Collating sequence

If you set the COLLATING_SEQUENCE server option to 'Y', you are telling the federated database that the data source collating sequence matches the collating sequence of the federated server. This setting allows the optimizer to consider pushing down order-dependent processing to a data source, which can improve performance.

If the data source collating sequence is not the same as the federated database collating sequence and you set the COLLATING_SEQUENCE server option to 'Y', you can receive incorrect results. For example, if your plan uses merge joins, the optimizer might push down ordering operations to the data sources. If the data source collating sequence is not the same, the join results might not have a correct result set. Set the COLLATING_SEQUENCE server option to 'N', if you are not sure that the collating sequence at the data source is identical to the federated database collating sequence.

Alternatively, you can configure a federated database to use the same collating sequence that a data source uses.

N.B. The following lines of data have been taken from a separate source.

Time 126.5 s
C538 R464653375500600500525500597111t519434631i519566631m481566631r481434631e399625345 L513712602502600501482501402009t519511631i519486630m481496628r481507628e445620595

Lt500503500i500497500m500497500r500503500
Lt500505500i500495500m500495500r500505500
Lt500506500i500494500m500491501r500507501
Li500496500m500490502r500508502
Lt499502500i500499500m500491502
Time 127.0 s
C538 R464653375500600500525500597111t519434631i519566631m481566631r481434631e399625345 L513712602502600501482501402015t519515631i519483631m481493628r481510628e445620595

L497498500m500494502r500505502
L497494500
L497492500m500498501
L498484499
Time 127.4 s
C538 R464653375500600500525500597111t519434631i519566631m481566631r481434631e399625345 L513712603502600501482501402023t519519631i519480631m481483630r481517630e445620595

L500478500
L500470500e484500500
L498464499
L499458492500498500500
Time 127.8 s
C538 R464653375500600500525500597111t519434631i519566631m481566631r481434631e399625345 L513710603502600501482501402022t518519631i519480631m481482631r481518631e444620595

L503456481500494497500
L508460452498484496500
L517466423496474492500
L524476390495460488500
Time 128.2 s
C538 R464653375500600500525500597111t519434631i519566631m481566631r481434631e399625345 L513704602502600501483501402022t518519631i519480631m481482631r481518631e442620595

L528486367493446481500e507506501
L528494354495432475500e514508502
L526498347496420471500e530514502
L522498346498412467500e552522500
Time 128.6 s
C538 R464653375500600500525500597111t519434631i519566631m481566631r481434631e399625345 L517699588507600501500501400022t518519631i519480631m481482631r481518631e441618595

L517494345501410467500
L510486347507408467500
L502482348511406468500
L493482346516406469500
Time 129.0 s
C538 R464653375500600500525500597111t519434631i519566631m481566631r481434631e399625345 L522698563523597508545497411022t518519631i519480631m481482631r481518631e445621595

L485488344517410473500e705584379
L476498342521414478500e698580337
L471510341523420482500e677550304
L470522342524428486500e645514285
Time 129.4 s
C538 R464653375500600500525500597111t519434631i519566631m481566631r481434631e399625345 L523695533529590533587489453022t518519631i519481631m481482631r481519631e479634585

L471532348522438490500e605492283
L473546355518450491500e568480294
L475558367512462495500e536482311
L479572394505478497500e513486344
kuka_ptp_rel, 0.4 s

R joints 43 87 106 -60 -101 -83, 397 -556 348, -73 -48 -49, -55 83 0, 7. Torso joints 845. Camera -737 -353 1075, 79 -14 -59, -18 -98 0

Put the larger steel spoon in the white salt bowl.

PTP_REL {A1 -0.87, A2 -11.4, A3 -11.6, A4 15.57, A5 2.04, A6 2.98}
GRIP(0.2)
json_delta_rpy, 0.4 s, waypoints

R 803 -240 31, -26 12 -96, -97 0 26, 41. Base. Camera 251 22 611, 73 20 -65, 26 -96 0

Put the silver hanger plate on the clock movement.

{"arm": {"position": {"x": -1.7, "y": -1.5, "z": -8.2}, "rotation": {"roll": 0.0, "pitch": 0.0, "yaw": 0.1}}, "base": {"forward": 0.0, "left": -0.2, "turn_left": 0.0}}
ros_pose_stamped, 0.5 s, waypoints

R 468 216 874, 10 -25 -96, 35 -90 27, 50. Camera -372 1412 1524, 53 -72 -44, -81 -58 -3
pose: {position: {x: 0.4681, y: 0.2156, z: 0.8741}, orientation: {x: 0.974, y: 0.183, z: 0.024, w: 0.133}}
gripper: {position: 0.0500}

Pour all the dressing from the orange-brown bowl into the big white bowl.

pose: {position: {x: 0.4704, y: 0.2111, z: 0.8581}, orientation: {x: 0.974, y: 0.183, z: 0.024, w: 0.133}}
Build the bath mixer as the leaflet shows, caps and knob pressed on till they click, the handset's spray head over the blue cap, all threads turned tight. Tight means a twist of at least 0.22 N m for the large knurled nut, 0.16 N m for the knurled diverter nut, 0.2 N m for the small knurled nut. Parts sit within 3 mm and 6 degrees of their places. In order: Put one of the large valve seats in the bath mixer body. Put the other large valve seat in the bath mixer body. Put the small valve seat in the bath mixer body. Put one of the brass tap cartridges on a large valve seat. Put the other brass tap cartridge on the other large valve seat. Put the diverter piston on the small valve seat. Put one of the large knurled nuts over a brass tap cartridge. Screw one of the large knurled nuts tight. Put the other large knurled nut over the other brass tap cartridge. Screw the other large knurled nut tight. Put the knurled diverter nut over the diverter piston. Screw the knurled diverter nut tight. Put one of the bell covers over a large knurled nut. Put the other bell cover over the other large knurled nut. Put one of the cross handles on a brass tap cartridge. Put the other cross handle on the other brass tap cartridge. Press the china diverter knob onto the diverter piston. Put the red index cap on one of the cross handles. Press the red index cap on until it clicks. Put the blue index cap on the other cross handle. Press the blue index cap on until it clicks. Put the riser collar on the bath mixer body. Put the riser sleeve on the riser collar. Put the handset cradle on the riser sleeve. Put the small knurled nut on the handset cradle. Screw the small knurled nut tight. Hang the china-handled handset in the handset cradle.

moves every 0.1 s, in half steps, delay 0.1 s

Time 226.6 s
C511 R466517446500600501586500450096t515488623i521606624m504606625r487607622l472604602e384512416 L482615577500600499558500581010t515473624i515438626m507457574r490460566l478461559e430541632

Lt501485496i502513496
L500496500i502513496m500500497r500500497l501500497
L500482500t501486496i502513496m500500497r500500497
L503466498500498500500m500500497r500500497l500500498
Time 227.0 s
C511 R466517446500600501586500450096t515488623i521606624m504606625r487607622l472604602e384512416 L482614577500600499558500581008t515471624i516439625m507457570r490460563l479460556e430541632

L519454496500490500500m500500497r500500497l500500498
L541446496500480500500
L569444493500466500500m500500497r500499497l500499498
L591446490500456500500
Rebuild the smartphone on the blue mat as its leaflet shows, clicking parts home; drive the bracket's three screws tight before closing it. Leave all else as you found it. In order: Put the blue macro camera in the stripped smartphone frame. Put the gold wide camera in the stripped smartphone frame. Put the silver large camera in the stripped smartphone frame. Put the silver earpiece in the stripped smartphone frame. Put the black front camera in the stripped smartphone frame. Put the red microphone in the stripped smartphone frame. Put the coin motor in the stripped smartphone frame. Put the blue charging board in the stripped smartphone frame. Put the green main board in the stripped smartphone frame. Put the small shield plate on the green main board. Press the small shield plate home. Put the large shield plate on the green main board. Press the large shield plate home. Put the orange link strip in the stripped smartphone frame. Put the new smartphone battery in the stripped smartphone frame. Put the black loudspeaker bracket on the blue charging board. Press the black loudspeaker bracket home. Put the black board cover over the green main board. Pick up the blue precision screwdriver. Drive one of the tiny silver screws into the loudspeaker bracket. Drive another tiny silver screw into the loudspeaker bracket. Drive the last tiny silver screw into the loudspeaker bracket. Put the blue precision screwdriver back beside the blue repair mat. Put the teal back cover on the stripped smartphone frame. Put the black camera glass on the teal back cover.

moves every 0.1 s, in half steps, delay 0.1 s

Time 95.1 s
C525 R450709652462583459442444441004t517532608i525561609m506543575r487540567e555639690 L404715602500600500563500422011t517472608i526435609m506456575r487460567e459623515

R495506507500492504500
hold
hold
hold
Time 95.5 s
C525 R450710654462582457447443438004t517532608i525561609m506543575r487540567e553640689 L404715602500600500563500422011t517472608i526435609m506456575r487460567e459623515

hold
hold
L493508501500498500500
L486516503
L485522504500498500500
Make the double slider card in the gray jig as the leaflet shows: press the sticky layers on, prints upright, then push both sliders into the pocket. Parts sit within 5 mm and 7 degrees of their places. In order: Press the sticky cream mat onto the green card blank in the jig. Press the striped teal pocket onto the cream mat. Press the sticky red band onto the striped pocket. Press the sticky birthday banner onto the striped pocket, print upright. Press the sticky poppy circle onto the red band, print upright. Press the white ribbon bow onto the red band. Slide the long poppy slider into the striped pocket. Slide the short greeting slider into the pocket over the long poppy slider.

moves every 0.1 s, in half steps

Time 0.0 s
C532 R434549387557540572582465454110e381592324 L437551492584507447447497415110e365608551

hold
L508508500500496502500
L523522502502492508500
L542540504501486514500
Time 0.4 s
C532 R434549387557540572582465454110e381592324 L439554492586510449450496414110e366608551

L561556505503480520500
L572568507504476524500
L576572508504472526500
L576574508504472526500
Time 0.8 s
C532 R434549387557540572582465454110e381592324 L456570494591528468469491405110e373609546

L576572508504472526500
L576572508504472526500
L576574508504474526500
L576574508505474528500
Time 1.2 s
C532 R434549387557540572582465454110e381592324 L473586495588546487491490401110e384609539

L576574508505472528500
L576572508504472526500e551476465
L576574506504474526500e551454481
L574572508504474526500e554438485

You then set the COLLATING_SEQUENCE server option to 'Y'. This allows the optimizer to consider pushing down order-dependent operations on character columns.

To determine if a data source and the federated database have the same collating sequence, consider the following factors:

  • National language support

    The collating sequence is related to the language supported on a server. Compare the federated database NLS information for your operating system to the data source NLS information.

  • Language-aware collations

    Check whether the federated database or the data source uses language-aware collations. If they use different collations, then you should not set COLLATING_SEQENCE to Y.

  • Data source characteristics

    Some data sources are created using case-insensitive collating sequences, which can yield different results from the federated database in order-dependent operations.

  • Customization

    Some data sources provide multiple options for collating sequences or allow the collating sequence to be customized.

When a query fragment from a federated server requires sorting, the place where the sorting is processed depends on several factors. If the federated database's collating sequence is the same as the data source collating sequence, the sort can take place at the data source or at the federated server. The query optimizer can determine if a local sort or a remote sort is the most efficient way to complete the query.

Numeric comparisons, in general, can be performed at either location even if the collating sequence is different. You can get incorrect results, however, if the weighting of null characters is different between the federated database and the data source.

Likewise, for comparison statements, be careful if you are submitting statements to a case-insensitive data source. The weights assigned to the characters "I" and "i" in a case-insensitive data source are the same. For example, in a case-insensitive data source with an English code page, STEWART, SteWArT, and stewart would all be considered equal. The federated database, by default, is case-sensitive and would assign different weights to the characters.

If the collating sequences of the federated database and the data source differ, the federated server retrieves the data to the federated database, so that it can do the sorting locally. The reason is that users expect to see the query results ordered according to the collating sequence defined for the federated server; by ordering the data locally, the federated server ensures that this expectation is fulfilled.

If your query contains an equality predicate on the character column, it is possible to push down that portion of the query even if the collating sequences are different (set to 'N'). For example, the predicate C1 = 'A' would retrieve the same values regardless of collating sequence and therefore could be pushed down to a data source that has a different collating sequence than the federated server. However, such predicates cannot be pushed down when the collating sequence at the data source is case-insensitive (COLLATING_SEQUENCE='I'). When a data source is case-insensitive, the results from C1= 'A' and C1 = 'a' are the same, which is not consistent with a case-sensitive environment such as Db2®.

Administrators can create federated databases with a particular collating sequence that matches the data source collating sequence. This approach can speed performance if all data sources use the same collating sequence or if most or all column functions are directed to data sources that use the same collating sequence. For example, in Db2 for z/OS®, sorts defined by ORDER BY clauses are implemented by a collating sequence based on an EBCDIC code page. If you want to use the federated server to retrieve Db2 for z/OS data sorted in accordance with ORDER BY clauses, it is advisable to configure the federated database so that is uses a predefined collating sequence based on the EBCDIC code page.

If the collating sequences at the federated database and the data source differ, and you need to see the data ordered in the data source's sequence, you can submit your query in a pass-through session, or define the query in a data source view.